Sportstars mit Handicap 399 Premier-League-Spiele mit Tourette-Syndrom

Von Jan Arnet

19.5.2020

Tim Howard absolvierte für Everton und Manchester United 399 Premier-League-Spiele.
Tim Howard absolvierte für Everton und Manchester United 399 Premier-League-Spiele.
Bild: Getty

In einer mehrteiligen Serie erzählt «Bluewin» die Geschichten von Sportlern, die es trotz eines Handicaps weit gebracht haben. Teil 1: Tim Howard.

Tim Howard hat auch mit 41 Jahren noch nicht genug. Im März dieses Jahres unterschrieb der langjährige US-Nati-Goalie einen Vertrag beim amerikanischen Zweitligisten Memphis 901. Da dürfte er die letzten seiner inzwischen über 600 Profi-Fussball-Spiele absolvieren. 

Dass Howard überhaupt Profi wurde, grenzt an ein Wunder. Denn seit seinem zehnten Lebensjahr leidet der Keeper unter dem Tourette-Syndrom – einer Erkrankung des Nervensystems, bei der es zu wiederholten Bewegungen oder ungewollten Lautäusserungen kommt.

«Beim Training und im Spiel kommt es vor, dass entweder ein Arm, der Hals oder ein Auge heftig zuckt. Meist ganz plötzlich. Manchmal ziehen sich auch einige Muskeln zusammen», sagte Howard vor sieben Jahren dem «Spiegel». Damals war er noch Stammtorhüter beim Premier-League-Klub Everton, für den er wettbewerbsübergreifend mehr als 400 Spiele bestritt, und der US-amerikanischen Nationalmannschaft, für die er 121 Länderspiele absolvierte. 

Hastige Zuckungen mitten im Spiel 

Seit Jahren steht Howard in der Öffentlichkeit, dennoch wissen wohl nur die wenigsten Fans, dass der Keeper an einer Verhaltens- und Emotionsstörung leidet. Doch der 41-Jährige spürt die Symptome seiner Krankheit auch unmittelbar vor und während eines Spiels. «Mein Körper ist angespannter als sonst, meine Muskeln kontrahieren öfter, und ich mache häufiger eine hastige Bewegung», erzählte er. «Solange das Geschehen nicht direkt vor meiner Nase abläuft, lasse ich den Arm zucken.»

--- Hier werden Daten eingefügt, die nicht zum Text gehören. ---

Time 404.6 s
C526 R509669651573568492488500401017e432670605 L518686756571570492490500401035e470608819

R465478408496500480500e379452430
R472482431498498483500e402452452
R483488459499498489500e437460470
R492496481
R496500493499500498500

Kurioserweise kann er sich und seinen Körper ausgerechnet dann vollständig kontrollieren, wenn es brenzlig wird. «Kommt der Ball in meine Nähe, bin ich voll da. Es ist kurios: Sobald es vor dem Tor ernst wird, habe ich keine Zuckungen, dann gehorchen meine Muskeln.» Auch die Ärzte konnten ihm dieses Phänomen nie erklären. In seiner Zeit bei Everton (2007 bis 2016) haben ihn sogar Professoren auf dem Trainingsgelände besucht, die mit dem Goalie sprechen und die Krankheit weiter erforschen wollten.

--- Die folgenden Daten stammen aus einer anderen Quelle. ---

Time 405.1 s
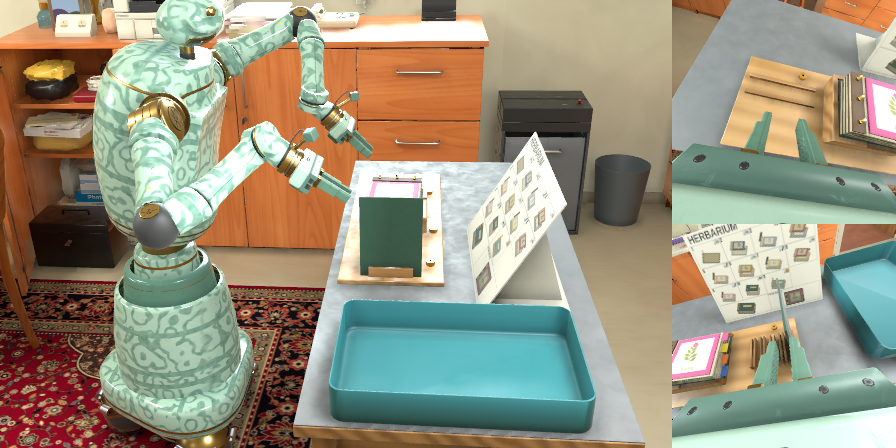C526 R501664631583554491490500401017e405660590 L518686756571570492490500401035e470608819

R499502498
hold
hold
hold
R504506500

Howards «Glück» ist, dass er anders als viele andere Menschen, die am Tourette-Syndrom leiden, keine unkontrollierten Flüche und Schimpfwörter ausspricht. Ab und zu muss er heftig und laut husten, das sei sein einziger «vokaler Tic». Festgestellt wurde die neurologisch-psychiatrische Störung, als Howard zehn Jahre alt war. «Ich habe Taschen voller Steine mit nach Hause gebracht. Oft habe ich auch mein Spielzeug in einer bestimmten Reihenfolge geordnet oder die Linien auf einem Blatt Papier gezählt.»

Schmähungen der englischen Presse getrotzt

Das Leben mit Tourette-Syndrom ist dem zweifachen US-Fussballer des Jahres (2008, 2014) nicht unangenehm. Im Gegenteil. Einmal sagte er: «Wenn ich morgen ohne die Krankheit aufwachen würde, wüsste ich nicht, was ich mit mir anfangen sollte.» Bei «In Depth with Graham Bensinger» erklärte Howard später diese Aussage wie folgt: «Das gehört einfach zu mir. Ich mag, was ich bin und wer ich bin. Die Krankheit gehört zu meiner Persönlichkeit.»

Vielleicht auch deshalb konnte der US-Amerikaner die Schmähungen englischer Medien, die Howard vor seinem Wechsel zu Manchester United im Sommer 2003 als «Behinderten» und «fluchenden Keeper» bezeichnet hatten, gut wegstecken. «Ich brauche heute keinen seelischen Beistand und kein Mitleid, und das benötigte ich auch damals nicht», sagte er dem «Spiegel». Er sehe sich selbst als positives Beispiel dafür, dass das Tourette-Syndrom kein Leiden sein muss. «Es ist nur ein Zustand, der es trotzdem jedem erlaubt, sich seinen Traum zu erfüllen.»